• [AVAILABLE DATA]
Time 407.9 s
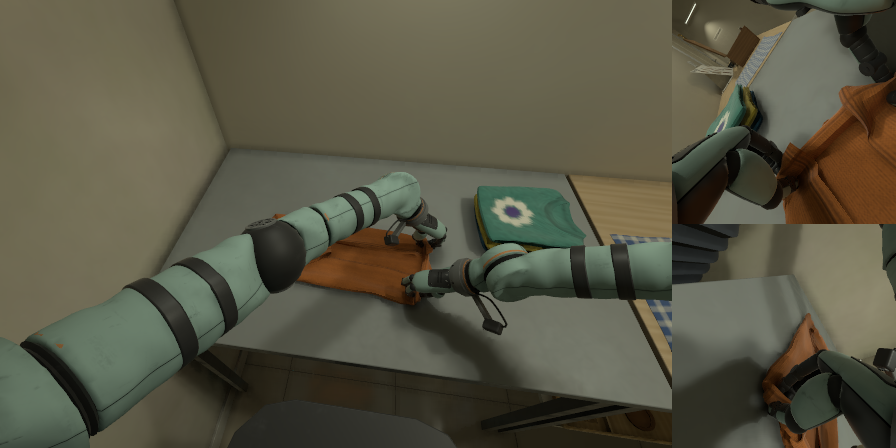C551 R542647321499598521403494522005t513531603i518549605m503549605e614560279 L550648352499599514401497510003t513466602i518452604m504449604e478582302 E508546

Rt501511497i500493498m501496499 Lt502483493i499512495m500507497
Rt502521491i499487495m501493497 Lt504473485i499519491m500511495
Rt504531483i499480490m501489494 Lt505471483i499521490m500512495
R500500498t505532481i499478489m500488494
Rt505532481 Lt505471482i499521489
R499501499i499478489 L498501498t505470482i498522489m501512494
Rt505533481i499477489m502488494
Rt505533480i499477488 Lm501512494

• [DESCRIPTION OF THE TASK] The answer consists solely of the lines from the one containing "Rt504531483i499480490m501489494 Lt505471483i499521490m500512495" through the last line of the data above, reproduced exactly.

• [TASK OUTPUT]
Rt504531483i499480490m501489494 Lt505471483i499521490m500512495
R500500498t505532481i499478489m500488494
Rt505532481 Lt505471482i499521489
R499501499i499478489 L498501498t505470482i498522489m501512494
Rt505533481i499477489m502488494
Rt505533480i499477488 Lm501512494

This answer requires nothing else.